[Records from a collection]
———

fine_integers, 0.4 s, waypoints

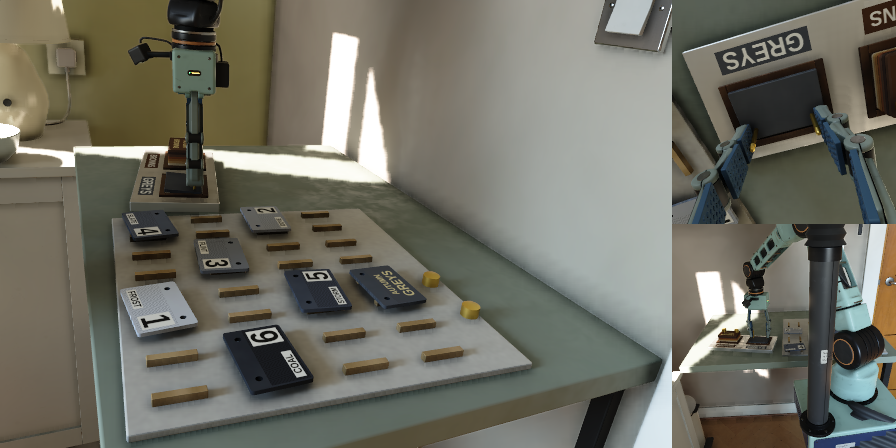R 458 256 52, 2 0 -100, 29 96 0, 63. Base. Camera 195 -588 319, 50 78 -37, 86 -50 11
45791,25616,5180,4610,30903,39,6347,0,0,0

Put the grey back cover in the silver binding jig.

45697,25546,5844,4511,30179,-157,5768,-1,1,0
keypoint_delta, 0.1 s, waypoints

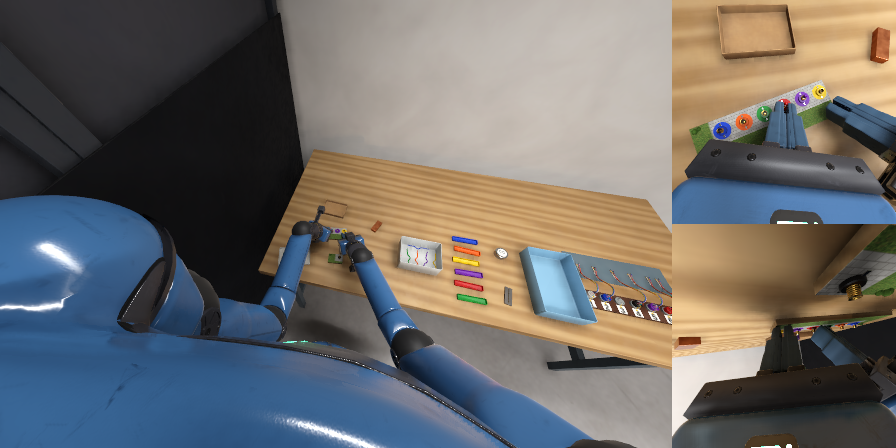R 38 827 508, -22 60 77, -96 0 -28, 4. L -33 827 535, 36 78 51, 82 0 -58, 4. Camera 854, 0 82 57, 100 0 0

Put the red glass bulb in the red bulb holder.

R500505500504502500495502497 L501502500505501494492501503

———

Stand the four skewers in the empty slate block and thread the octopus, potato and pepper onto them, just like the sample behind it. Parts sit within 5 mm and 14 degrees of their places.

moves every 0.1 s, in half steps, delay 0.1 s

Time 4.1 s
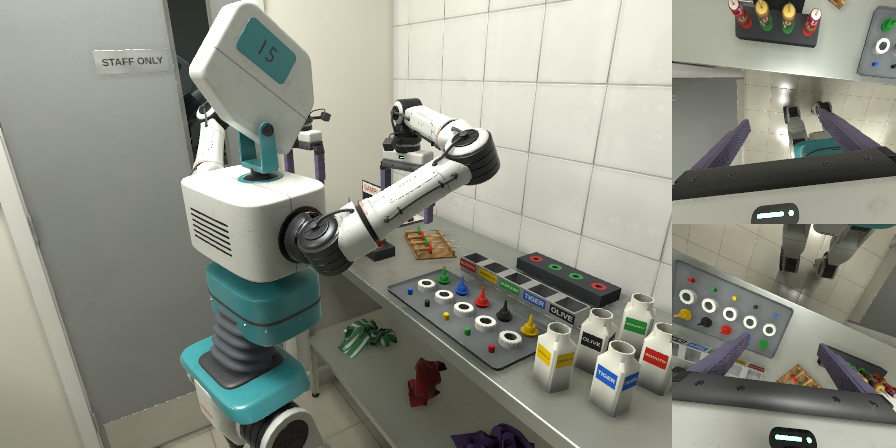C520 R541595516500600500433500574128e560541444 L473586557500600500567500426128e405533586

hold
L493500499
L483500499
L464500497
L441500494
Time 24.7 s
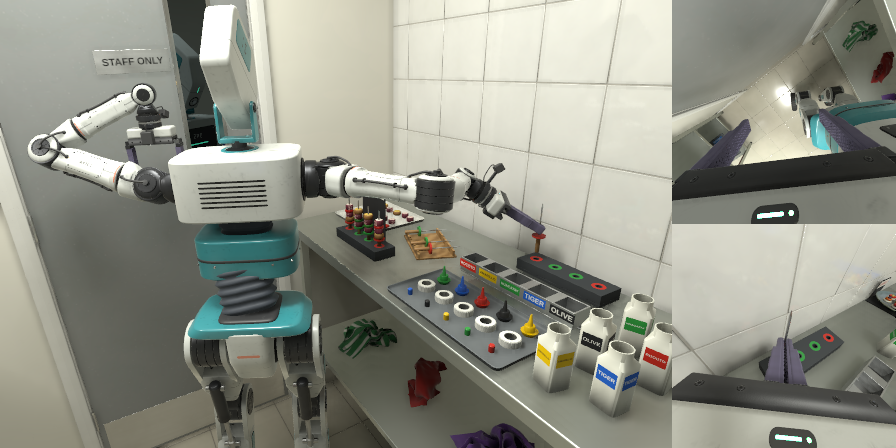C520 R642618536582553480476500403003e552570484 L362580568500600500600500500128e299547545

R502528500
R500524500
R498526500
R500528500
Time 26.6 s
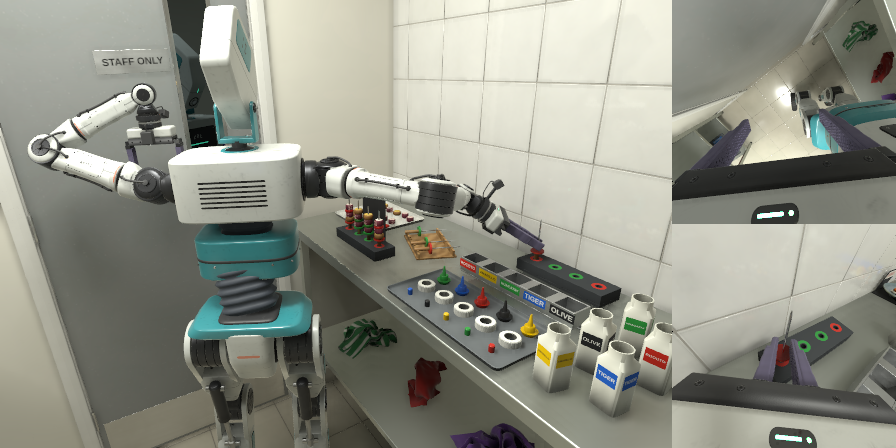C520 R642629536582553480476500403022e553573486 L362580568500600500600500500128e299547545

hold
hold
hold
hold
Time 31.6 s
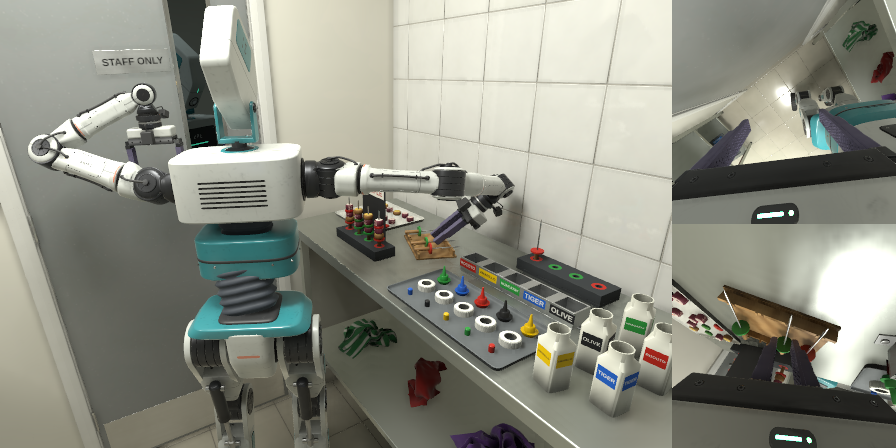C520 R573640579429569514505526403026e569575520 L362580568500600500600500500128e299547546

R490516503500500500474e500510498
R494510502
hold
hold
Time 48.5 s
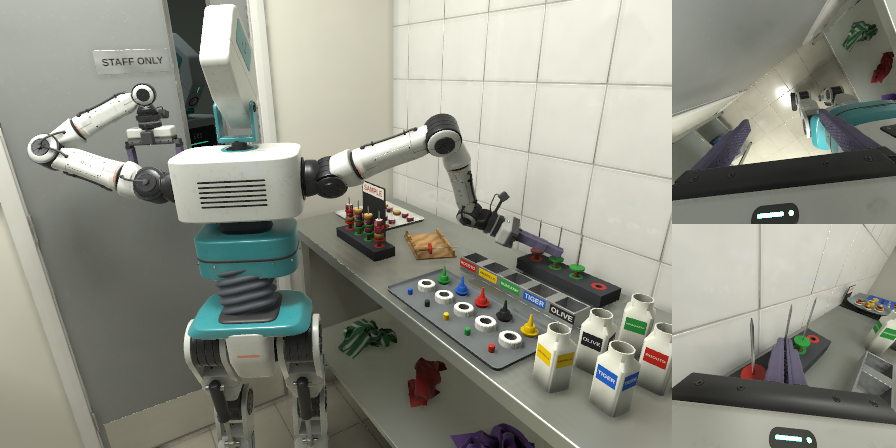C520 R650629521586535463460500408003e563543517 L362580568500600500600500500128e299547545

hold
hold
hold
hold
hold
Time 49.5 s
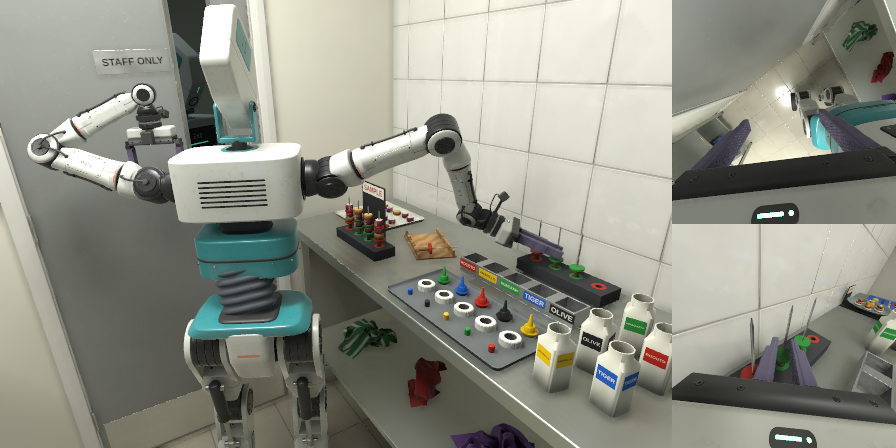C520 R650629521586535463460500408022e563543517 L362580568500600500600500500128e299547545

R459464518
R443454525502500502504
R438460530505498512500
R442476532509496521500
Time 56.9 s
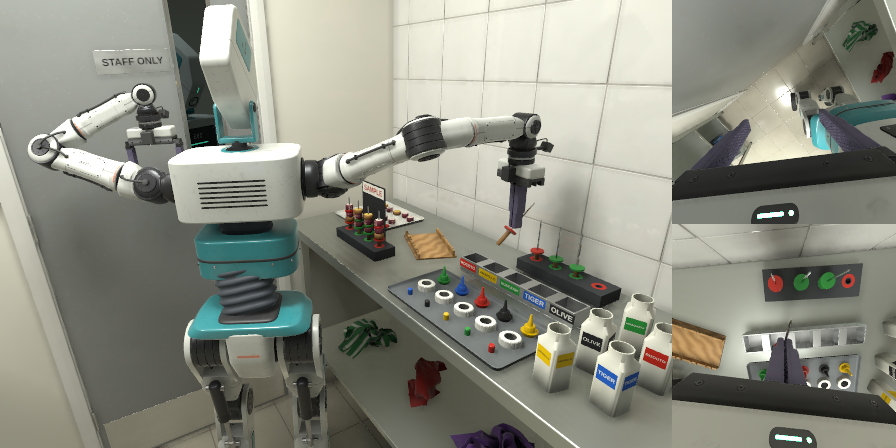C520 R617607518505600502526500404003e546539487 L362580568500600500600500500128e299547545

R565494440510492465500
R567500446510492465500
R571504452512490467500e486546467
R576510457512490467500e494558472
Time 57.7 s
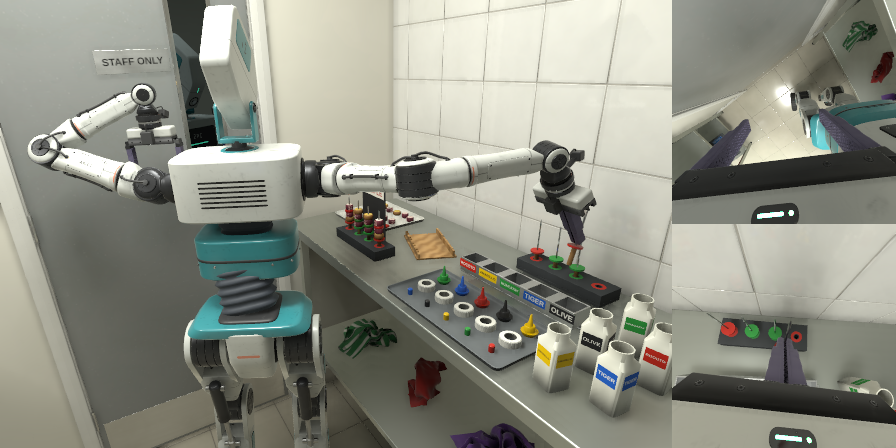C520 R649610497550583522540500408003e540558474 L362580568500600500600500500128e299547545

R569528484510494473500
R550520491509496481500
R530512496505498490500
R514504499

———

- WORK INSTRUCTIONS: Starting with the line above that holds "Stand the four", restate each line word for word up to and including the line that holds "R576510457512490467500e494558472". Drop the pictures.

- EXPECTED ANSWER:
Stand the four skewers in the empty slate block and thread the octopus, potato and pepper onto them, just like the sample behind it. Parts sit within 5 mm and 14 degrees of their places.

moves every 0.1 s, in half steps, delay 0.1 s

Time 4.1 s
C520 R541595516500600500433500574128e560541444 L473586557500600500567500426128e405533586

hold
L493500499
L483500499
L464500497
L441500494
Time 24.7 s
C520 R642618536582553480476500403003e552570484 L362580568500600500600500500128e299547545

R502528500
R500524500
R498526500
R500528500
Time 26.6 s
C520 R642629536582553480476500403022e553573486 L362580568500600500600500500128e299547545

hold
hold
hold
hold
Time 31.6 s
C520 R573640579429569514505526403026e569575520 L362580568500600500600500500128e299547546

R490516503500500500474e500510498
R494510502
hold
hold
Time 48.5 s
C520 R650629521586535463460500408003e563543517 L362580568500600500600500500128e299547545

hold
hold
hold
hold
hold
Time 49.5 s
C520 R650629521586535463460500408022e563543517 L362580568500600500600500500128e299547545

R459464518
R443454525502500502504
R438460530505498512500
R442476532509496521500
Time 56.9 s
C520 R617607518505600502526500404003e546539487 L362580568500600500600500500128e299547545

R565494440510492465500
R567500446510492465500
R571504452512490467500e486546467
R576510457512490467500e494558472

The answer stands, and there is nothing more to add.